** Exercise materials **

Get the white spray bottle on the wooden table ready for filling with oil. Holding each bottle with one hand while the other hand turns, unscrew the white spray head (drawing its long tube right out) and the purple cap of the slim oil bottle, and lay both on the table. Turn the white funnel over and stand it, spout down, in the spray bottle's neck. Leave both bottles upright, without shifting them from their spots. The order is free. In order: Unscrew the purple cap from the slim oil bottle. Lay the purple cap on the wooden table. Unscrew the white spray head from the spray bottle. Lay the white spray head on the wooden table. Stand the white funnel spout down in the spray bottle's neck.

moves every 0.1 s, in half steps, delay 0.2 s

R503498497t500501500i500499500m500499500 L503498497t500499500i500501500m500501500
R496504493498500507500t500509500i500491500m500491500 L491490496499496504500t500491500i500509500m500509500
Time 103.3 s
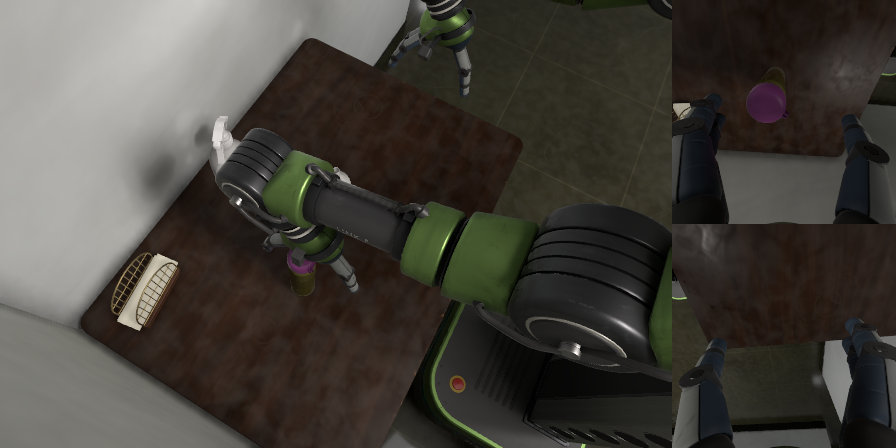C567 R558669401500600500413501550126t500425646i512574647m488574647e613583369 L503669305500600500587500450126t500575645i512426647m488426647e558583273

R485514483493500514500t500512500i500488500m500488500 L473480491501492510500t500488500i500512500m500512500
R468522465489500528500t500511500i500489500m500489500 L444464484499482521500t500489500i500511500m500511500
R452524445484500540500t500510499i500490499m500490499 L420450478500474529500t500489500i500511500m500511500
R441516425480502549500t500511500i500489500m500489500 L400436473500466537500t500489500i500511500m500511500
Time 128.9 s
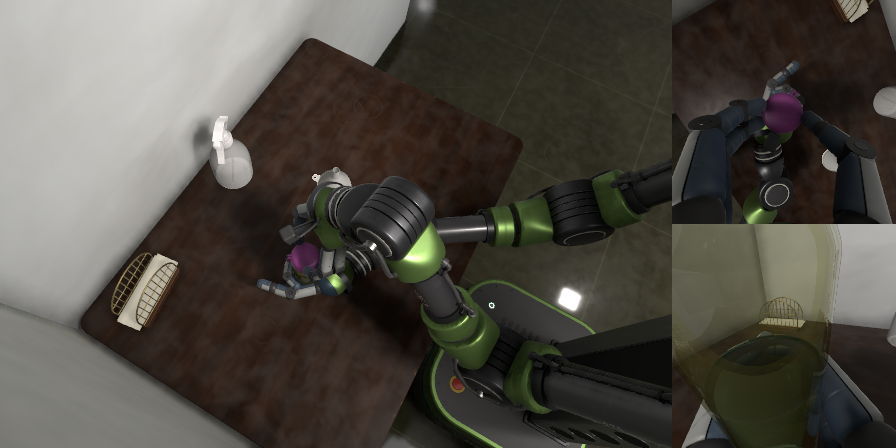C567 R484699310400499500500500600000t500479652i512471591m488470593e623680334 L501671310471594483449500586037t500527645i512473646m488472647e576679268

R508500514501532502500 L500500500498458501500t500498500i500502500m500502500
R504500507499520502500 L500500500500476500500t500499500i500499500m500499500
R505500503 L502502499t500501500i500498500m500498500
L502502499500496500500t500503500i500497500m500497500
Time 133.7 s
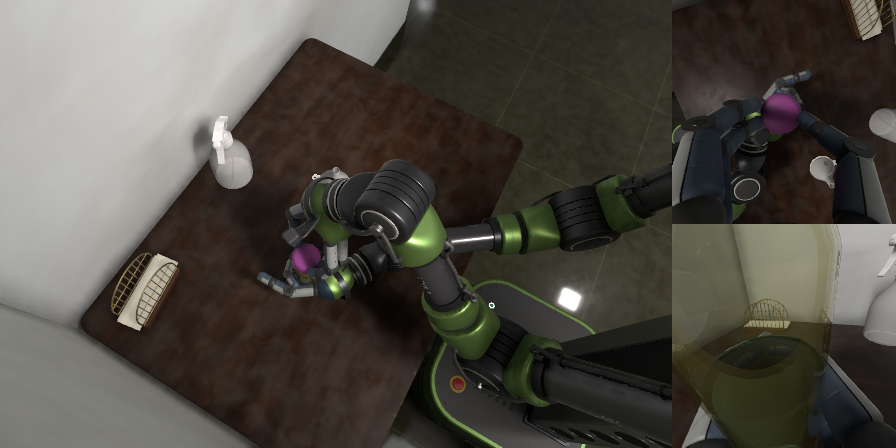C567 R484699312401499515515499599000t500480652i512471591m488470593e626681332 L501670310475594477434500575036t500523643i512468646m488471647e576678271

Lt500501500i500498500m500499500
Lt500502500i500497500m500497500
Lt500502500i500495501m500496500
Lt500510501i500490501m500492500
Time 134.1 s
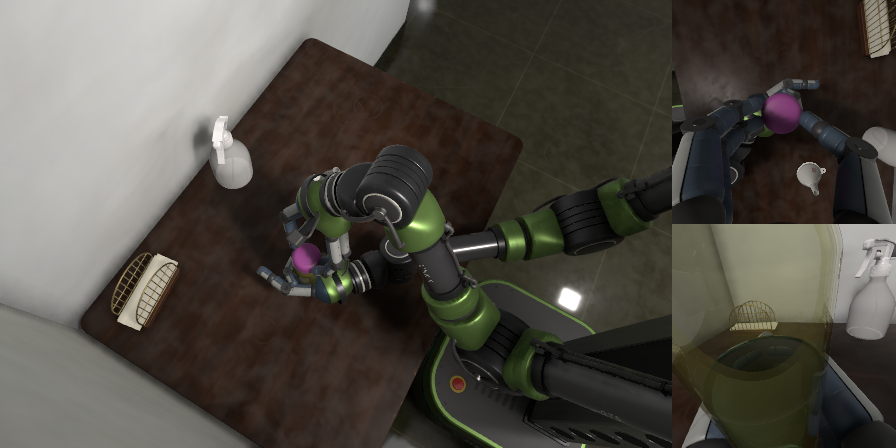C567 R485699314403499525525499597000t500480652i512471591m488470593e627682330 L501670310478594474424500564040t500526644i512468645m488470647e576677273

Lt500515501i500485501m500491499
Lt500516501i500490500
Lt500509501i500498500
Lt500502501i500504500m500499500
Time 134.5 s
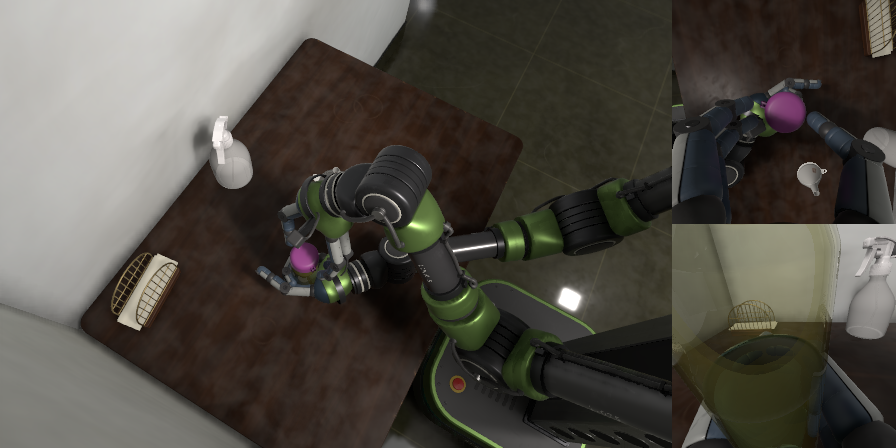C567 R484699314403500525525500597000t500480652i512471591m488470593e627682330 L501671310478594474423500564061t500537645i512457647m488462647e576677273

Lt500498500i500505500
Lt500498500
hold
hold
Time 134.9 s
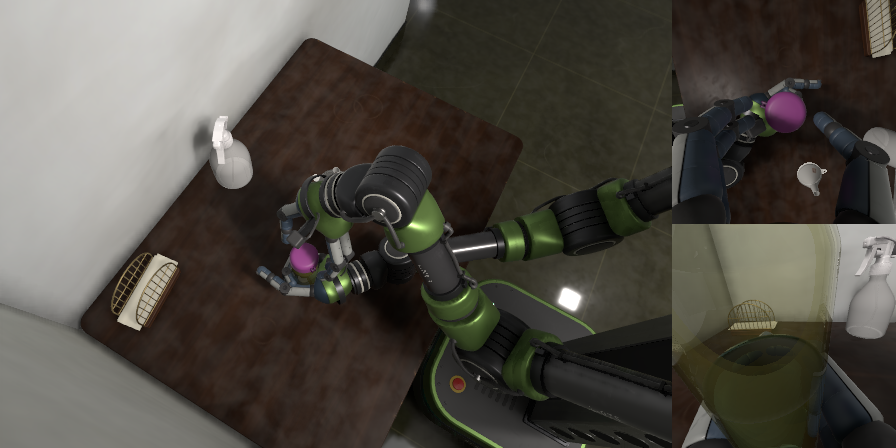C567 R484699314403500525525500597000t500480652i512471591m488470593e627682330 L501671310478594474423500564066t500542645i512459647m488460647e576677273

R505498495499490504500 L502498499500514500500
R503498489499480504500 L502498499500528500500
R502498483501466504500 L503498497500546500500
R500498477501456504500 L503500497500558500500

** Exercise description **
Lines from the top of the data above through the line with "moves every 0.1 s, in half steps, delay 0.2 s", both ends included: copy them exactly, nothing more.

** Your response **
Get the white spray bottle on the wooden table ready for filling with oil. Holding each bottle with one hand while the other hand turns, unscrew the white spray head (drawing its long tube right out) and the purple cap of the slim oil bottle, and lay both on the table. Turn the white funnel over and stand it, spout down, in the spray bottle's neck. Leave both bottles upright, without shifting them from their spots. The order is free. In order: Unscrew the purple cap from the slim oil bottle. Lay the purple cap on the wooden table. Unscrew the white spray head from the spray bottle. Lay the white spray head on the wooden table. Stand the white funnel spout down in the spray bottle's neck.

moves every 0.1 s, in half steps, delay 0.2 s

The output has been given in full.